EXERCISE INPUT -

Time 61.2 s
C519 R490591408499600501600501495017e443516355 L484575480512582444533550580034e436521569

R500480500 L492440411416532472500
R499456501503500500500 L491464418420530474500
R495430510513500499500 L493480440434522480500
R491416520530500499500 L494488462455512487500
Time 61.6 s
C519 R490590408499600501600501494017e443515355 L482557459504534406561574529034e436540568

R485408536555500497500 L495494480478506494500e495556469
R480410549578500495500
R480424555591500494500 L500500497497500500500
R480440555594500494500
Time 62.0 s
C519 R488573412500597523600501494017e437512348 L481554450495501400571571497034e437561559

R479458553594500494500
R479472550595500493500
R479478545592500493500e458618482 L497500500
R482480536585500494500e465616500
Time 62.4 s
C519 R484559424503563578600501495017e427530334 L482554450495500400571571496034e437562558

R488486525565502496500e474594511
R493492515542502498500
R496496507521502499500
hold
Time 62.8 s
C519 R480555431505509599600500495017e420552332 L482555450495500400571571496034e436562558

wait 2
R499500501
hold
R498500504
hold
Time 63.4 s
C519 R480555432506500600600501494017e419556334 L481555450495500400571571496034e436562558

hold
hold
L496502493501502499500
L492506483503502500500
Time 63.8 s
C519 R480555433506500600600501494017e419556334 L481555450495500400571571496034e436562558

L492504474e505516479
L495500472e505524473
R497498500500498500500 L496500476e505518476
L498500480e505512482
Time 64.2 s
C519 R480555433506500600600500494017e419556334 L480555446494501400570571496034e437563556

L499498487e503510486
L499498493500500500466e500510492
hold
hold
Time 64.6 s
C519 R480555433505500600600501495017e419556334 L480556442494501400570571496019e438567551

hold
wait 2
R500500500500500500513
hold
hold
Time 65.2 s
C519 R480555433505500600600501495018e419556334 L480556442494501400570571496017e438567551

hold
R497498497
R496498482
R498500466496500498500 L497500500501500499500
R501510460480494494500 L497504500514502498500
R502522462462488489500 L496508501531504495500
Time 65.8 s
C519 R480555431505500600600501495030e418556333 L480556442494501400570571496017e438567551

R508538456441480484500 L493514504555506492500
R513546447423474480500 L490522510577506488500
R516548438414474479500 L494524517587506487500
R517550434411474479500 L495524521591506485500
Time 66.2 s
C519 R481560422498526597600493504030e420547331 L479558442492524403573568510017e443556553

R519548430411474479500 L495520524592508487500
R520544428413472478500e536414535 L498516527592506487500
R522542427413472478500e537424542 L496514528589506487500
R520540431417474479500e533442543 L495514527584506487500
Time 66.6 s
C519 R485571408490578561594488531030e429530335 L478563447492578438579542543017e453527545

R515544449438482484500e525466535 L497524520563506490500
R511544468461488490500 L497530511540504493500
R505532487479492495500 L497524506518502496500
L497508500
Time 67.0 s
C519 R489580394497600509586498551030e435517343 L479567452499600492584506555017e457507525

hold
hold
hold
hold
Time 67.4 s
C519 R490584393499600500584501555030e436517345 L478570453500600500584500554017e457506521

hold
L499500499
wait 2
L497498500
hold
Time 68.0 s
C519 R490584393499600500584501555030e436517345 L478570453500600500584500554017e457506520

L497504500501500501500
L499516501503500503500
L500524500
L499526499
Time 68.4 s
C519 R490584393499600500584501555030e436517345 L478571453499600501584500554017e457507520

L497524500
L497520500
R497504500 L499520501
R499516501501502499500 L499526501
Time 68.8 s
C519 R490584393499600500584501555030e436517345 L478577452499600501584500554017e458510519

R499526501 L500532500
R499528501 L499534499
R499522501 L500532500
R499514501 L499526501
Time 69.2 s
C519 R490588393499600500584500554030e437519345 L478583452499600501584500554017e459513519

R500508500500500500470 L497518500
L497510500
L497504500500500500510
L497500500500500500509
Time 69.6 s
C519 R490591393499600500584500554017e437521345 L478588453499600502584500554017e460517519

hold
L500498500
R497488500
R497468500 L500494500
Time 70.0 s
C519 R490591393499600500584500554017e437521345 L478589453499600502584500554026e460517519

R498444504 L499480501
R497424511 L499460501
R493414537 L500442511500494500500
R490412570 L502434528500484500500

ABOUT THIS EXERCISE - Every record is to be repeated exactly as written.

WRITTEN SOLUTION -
Time 61.2 s
C519 R490591408499600501600501495017e443516355 L484575480512582444533550580034e436521569

R500480500 L492440411416532472500
R499456501503500500500 L491464418420530474500
R495430510513500499500 L493480440434522480500
R491416520530500499500 L494488462455512487500
Time 61.6 s
C519 R490590408499600501600501494017e443515355 L482557459504534406561574529034e436540568

R485408536555500497500 L495494480478506494500e495556469
R480410549578500495500
R480424555591500494500 L500500497497500500500
R480440555594500494500
Time 62.0 s
C519 R488573412500597523600501494017e437512348 L481554450495501400571571497034e437561559

R479458553594500494500
R479472550595500493500
R479478545592500493500e458618482 L497500500
R482480536585500494500e465616500
Time 62.4 s
C519 R484559424503563578600501495017e427530334 L482554450495500400571571496034e437562558

R488486525565502496500e474594511
R493492515542502498500
R496496507521502499500
hold
Time 62.8 s
C519 R480555431505509599600500495017e420552332 L482555450495500400571571496034e436562558

wait 2
R499500501
hold
R498500504
hold
Time 63.4 s
C519 R480555432506500600600501494017e419556334 L481555450495500400571571496034e436562558

hold
hold
L496502493501502499500
L492506483503502500500
Time 63.8 s
C519 R480555433506500600600501494017e419556334 L481555450495500400571571496034e436562558

L492504474e505516479
L495500472e505524473
R497498500500498500500 L496500476e505518476
L498500480e505512482
Time 64.2 s
C519 R480555433506500600600500494017e419556334 L480555446494501400570571496034e437563556

L499498487e503510486
L499498493500500500466e500510492
hold
hold
Time 64.6 s
C519 R480555433505500600600501495017e419556334 L480556442494501400570571496019e438567551

hold
wait 2
R500500500500500500513
hold
hold
Time 65.2 s
C519 R480555433505500600600501495018e419556334 L480556442494501400570571496017e438567551

hold
R497498497
R496498482
R498500466496500498500 L497500500501500499500
R501510460480494494500 L497504500514502498500
R502522462462488489500 L496508501531504495500
Time 65.8 s
C519 R480555431505500600600501495030e418556333 L480556442494501400570571496017e438567551

R508538456441480484500 L493514504555506492500
R513546447423474480500 L490522510577506488500
R516548438414474479500 L494524517587506487500
R517550434411474479500 L495524521591506485500
Time 66.2 s
C519 R481560422498526597600493504030e420547331 L479558442492524403573568510017e443556553

R519548430411474479500 L495520524592508487500
R520544428413472478500e536414535 L498516527592506487500
R522542427413472478500e537424542 L496514528589506487500
R520540431417474479500e533442543 L495514527584506487500
Time 66.6 s
C519 R485571408490578561594488531030e429530335 L478563447492578438579542543017e453527545

R515544449438482484500e525466535 L497524520563506490500
R511544468461488490500 L497530511540504493500
R505532487479492495500 L497524506518502496500
L497508500
Time 67.0 s
C519 R489580394497600509586498551030e435517343 L479567452499600492584506555017e457507525

hold
hold
hold
hold
Time 67.4 s
C519 R490584393499600500584501555030e436517345 L478570453500600500584500554017e457506521

hold
L499500499
wait 2
L497498500
hold
Time 68.0 s
C519 R490584393499600500584501555030e436517345 L478570453500600500584500554017e457506520

L497504500501500501500
L499516501503500503500
L500524500
L499526499
Time 68.4 s
C519 R490584393499600500584501555030e436517345 L478571453499600501584500554017e457507520

L497524500
L497520500
R497504500 L499520501
R499516501501502499500 L499526501
Time 68.8 s
C519 R490584393499600500584501555030e436517345 L478577452499600501584500554017e458510519

R499526501 L500532500
R499528501 L499534499
R499522501 L500532500
R499514501 L499526501
Time 69.2 s
C519 R490588393499600500584500554030e437519345 L478583452499600501584500554017e459513519

R500508500500500500470 L497518500
L497510500
L497504500500500500510
L497500500500500500509
Time 69.6 s
C519 R490591393499600500584500554017e437521345 L478588453499600502584500554017e460517519

hold
L500498500
R497488500
R497468500 L500494500
Time 70.0 s
C519 R490591393499600500584500554017e437521345 L478589453499600502584500554026e460517519

R498444504 L499480501
R497424511 L499460501
R493414537 L500442511500494500500
R490412570 L502434528500484500500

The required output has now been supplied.